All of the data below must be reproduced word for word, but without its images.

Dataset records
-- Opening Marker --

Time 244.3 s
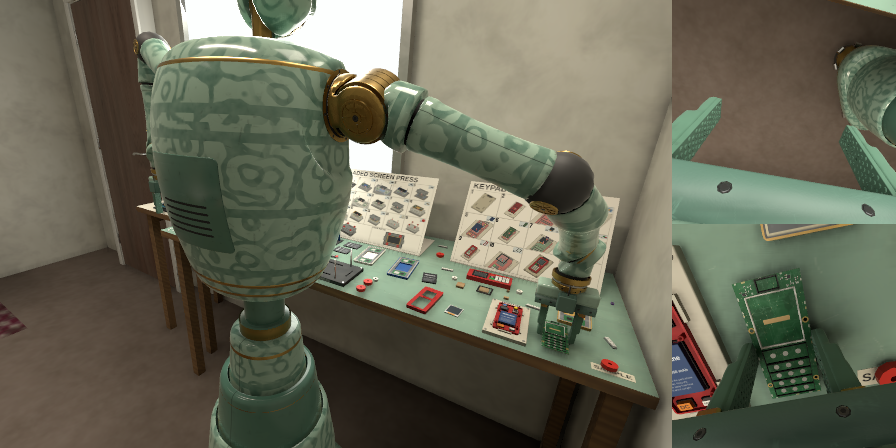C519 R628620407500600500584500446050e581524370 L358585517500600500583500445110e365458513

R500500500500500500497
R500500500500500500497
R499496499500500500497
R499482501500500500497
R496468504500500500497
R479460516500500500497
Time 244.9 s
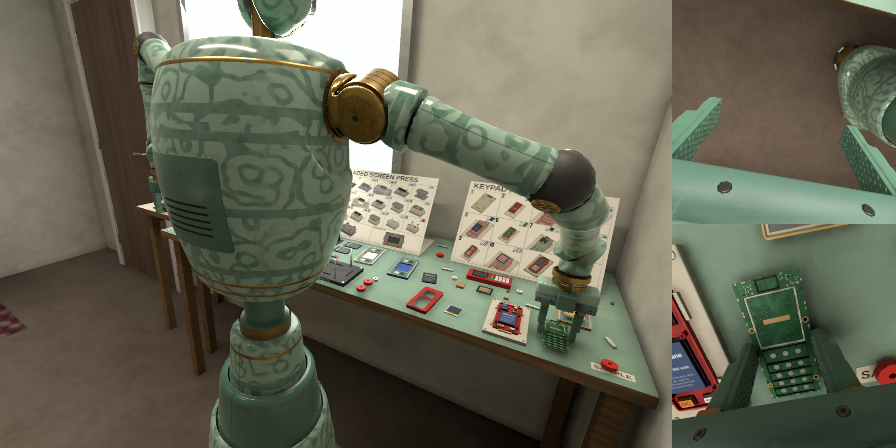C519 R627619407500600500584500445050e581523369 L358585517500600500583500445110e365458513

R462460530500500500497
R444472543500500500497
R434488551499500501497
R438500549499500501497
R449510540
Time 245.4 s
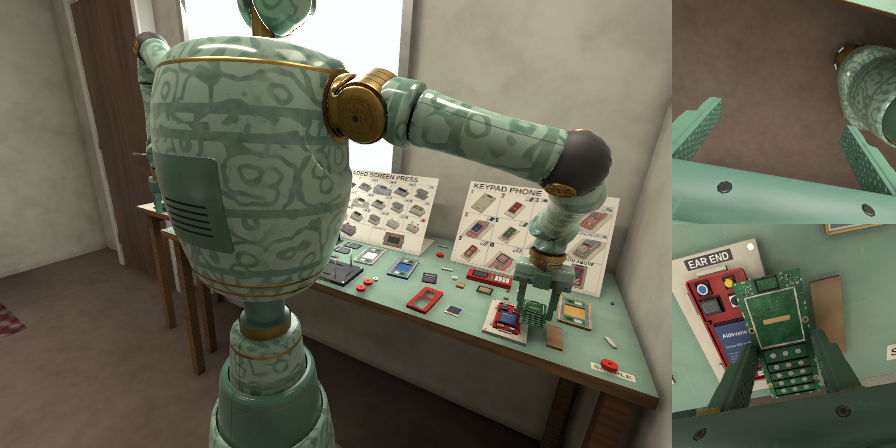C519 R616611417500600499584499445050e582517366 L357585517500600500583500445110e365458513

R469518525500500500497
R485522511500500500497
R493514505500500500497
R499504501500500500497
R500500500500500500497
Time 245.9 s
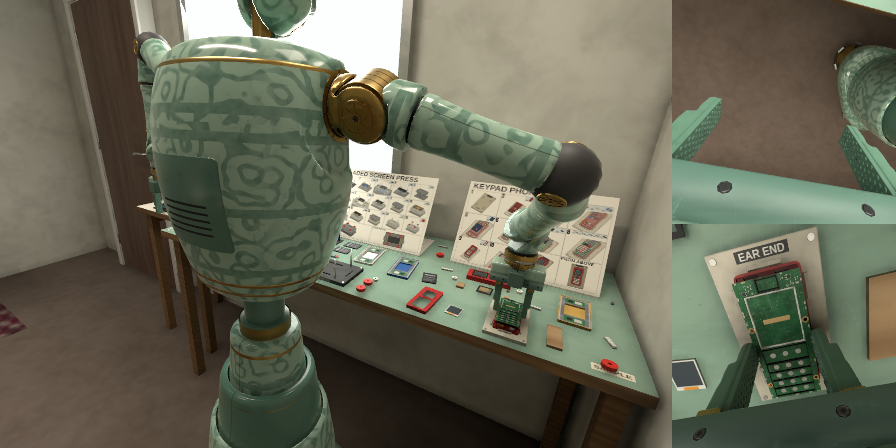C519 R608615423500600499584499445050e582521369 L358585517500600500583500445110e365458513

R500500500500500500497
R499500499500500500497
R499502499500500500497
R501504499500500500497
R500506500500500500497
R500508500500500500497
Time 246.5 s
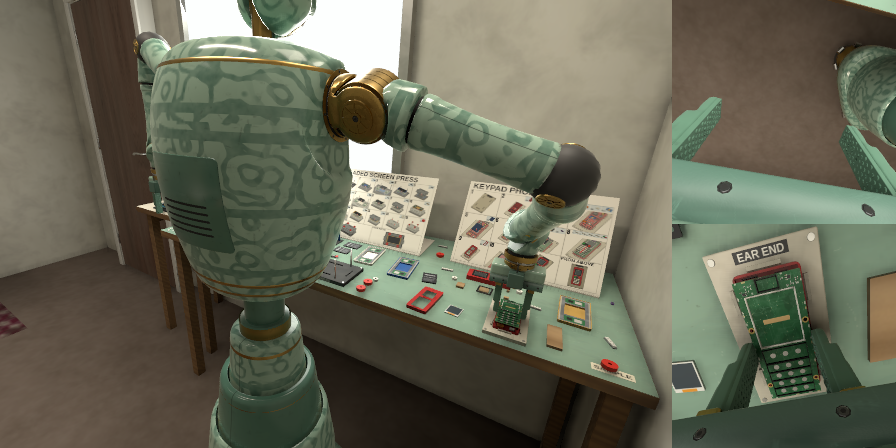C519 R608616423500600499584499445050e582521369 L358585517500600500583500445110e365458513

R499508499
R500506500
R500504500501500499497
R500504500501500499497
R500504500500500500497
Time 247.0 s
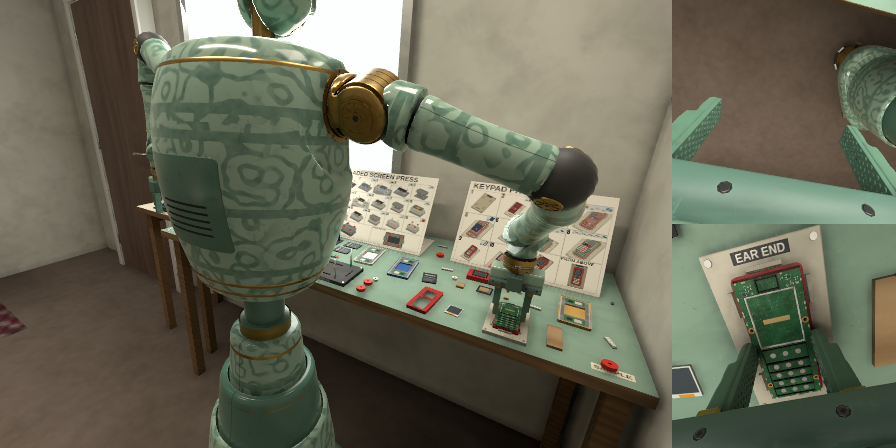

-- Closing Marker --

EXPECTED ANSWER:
Time 244.3 s
C519 R628620407500600500584500446050e581524370 L358585517500600500583500445110e365458513

R500500500500500500497
R500500500500500500497
R499496499500500500497
R499482501500500500497
R496468504500500500497
R479460516500500500497
Time 244.9 s
C519 R627619407500600500584500445050e581523369 L358585517500600500583500445110e365458513

R462460530500500500497
R444472543500500500497
R434488551499500501497
R438500549499500501497
R449510540
Time 245.4 s
C519 R616611417500600499584499445050e582517366 L357585517500600500583500445110e365458513

R469518525500500500497
R485522511500500500497
R493514505500500500497
R499504501500500500497
R500500500500500500497
Time 245.9 s
C519 R608615423500600499584499445050e582521369 L358585517500600500583500445110e365458513

R500500500500500500497
R499500499500500500497
R499502499500500500497
R501504499500500500497
R500506500500500500497
R500508500500500500497
Time 246.5 s
C519 R608616423500600499584499445050e582521369 L358585517500600500583500445110e365458513

R499508499
R500506500
R500504500501500499497
R500504500501500499497
R500504500500500500497
Time 247.0 s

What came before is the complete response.